Ia menghampiri Felix dan merangkulnya. "Ahahaha kau benar, aku terlihat tidak yakin dengan perasaanku, ya? Akan ku pastikan secepatnya."

Felix tersenyum. Ia menyikut Chan, meminta pemuda itu melepaskan rangkulannya.

"Maaf aku lama," cicit Aza, ia menghampiri Chan yang sudah duduk di motornya. Chan memakai kemeja putih sepertiga lengan dengan jaket kulit hitam yang biasa ia kenakan.

Aza sedikit tersentak, Chan yang duduk di motornya seperti itu terlihat keren menurutnya.

"Pakai ini." Chan menyerahkan Helm padanya, Aza menatap Helm itu bingung membuat Chan gemas dengan ekspresi bengong gadis itu. "Biar aku pakaikan." Chan mengambil helm di tangan Aza dan memakaikannya pada Aza. Aza sedikit mengerjap, ia meneguk ludah melihat ekspresi pemuda di depannya yang sedang menahan senyum itu, membuat lesung di pipinya mencuat. "Imut" guman Aza dalam hati.

"Ayo naik, kita harus pulang sebelum malam."

Aza menaiki kuda besi itu, Chan melajukan motornya. Aza sedikit terkejut, ia refleks memegang jaket pemuda itu. Chan tersentak, menyembunyikan senyumnya, ia mengambil tangannya Aza dan melingkarkannya di pinggangnya. Aza memekik kaget.

"Pegangan, nanti jatuh. Aku akan sedikit ngebut," ucap Chan. Aza mengangguk dengan pipinya yang sudah merah padam.

"Tadinya, aku ingin pergi dengan portal teleportasi seperti waktu itu dengan Changbin. Tapi sepertinya mengendara seperti ini juga menyenangkan. Kau bisa merasakan angin yang menyapu wajahmu dan mengibaskan rambutmu, rasanya menyenangkan." Chan memulai percakapan.

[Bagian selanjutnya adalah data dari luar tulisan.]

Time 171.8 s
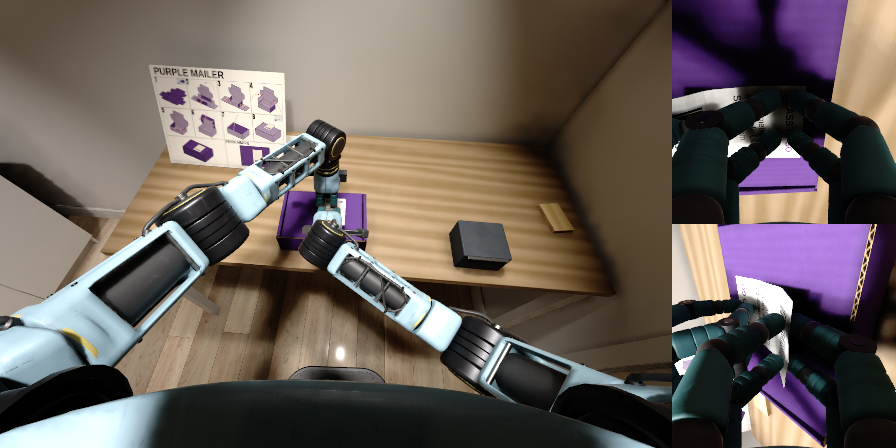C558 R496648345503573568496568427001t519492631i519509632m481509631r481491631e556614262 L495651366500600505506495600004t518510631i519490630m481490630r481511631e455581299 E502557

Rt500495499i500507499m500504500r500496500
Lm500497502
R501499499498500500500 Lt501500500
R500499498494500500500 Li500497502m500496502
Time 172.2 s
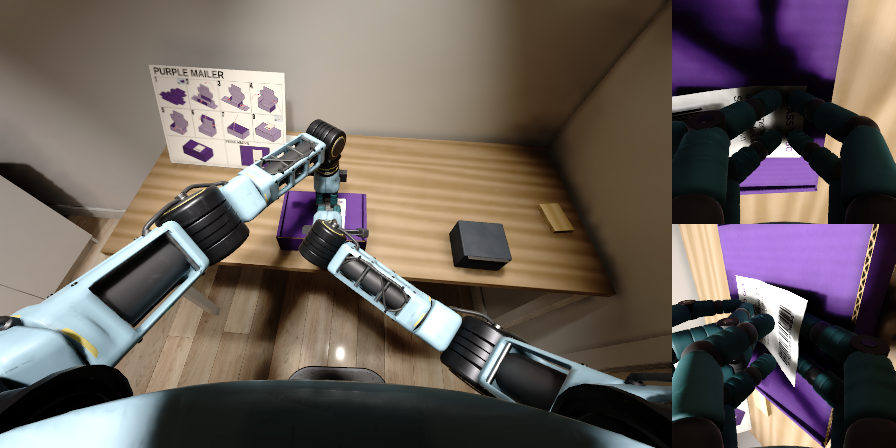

"Apa ini tidak berbahaya? Di Anscoup kalau ingin naik kereta terbang saja harus ditemani pengawal," tanya Aza. Matanya menyapu pemandangan di sekelilingnya. Bangunan-bangunan besar dan mewah berjejer, papan iklan besar juga restoran dan kedai-kedai yang tak pernah terlihat sepi.

"Iya, selama kau bersamaku ini aman," jawab Chan.

"Chan?"

"Hm?"

"Apa kau menikmati hidup di bumi?" Chan tertegun, lidahnya terasa kaku untuk menjawab.

Chan memegang tangan Aza lembut. "Pegangan," ucapnya lalu menambah laju motornya.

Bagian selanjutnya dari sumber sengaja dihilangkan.